MIT-LCP · lwiklendt · Oct 9, 2024 · Oct 9, 2024
diff --git a/mimic-iv-ed/buildmimic/duckdb/README.md b/mimic-iv-ed/buildmimic/duckdb/README.md
@@ -0,0 +1,96 @@
+# DuckDB
+
+The script in this folder creates the schema for MIMIC-IV-ED and
+loads the data into the appropriate tables for
+[DuckDB](https://duckdb.org/).
+DuckDB, like SQLite, is serverless and
+stores all information in a single file.
+Unlike SQLite, an OLTP database,
+DuckDB is an OLAP database, and therefore optimized for analytical queries.
+This will result in faster queries for researchers using MIMIC-IV-ED
+with DuckDB compared to SQLite.
+To learn more, please read their ["why duckdb"](https://duckdb.org/docs/why_duckdb)
+page.
+
+The instructions to load MIMIC-IV-ED into a DuckDB
+only require:
+1. DuckDB to be installed and
+2. Your computer to have a POSIX-compliant terminal shell,
+   which is already found by default on any Mac OSX, Linux, or BSD installation.
+
+To use these instructions on Windows,
+you need a Unix command line environment,
+which you can obtain by either installing
+[Windows Subsystem for Linux](https://docs.microsoft.com/en-us/windows/wsl/install-win10)

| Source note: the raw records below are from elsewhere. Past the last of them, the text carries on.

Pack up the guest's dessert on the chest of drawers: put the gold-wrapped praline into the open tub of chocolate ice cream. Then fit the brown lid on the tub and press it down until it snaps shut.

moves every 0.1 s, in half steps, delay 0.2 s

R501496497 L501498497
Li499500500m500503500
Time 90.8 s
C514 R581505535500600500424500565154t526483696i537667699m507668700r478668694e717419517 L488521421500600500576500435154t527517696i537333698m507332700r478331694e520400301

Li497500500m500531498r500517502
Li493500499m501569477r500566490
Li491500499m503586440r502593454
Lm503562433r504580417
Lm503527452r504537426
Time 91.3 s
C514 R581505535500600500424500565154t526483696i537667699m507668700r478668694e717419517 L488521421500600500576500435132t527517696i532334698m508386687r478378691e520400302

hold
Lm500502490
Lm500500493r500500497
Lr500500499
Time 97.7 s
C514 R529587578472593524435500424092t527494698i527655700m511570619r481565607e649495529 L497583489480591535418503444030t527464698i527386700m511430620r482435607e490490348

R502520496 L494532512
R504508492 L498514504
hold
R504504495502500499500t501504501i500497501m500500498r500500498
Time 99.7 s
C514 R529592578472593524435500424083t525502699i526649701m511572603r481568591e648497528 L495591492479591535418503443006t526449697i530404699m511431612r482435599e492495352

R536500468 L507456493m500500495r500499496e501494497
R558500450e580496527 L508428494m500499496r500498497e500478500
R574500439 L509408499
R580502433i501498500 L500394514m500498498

+or [Cygwin](https://www.cygwin.com/).
+
+## Set-up
+
+### Quick overview
+
+1. [Install](https://duckdb.org/docs/installation/) the CLI version of DuckDB
+2. [Download](https://physionet.org/content/mimic-iv-ed/2.2/) the MIMIC-IV-ED files
+3. Create DuckDB database and load data
+
+### Install DuckDB
+
+Follow instructions on their website to
+[install](https://duckdb.org/docs/installation/)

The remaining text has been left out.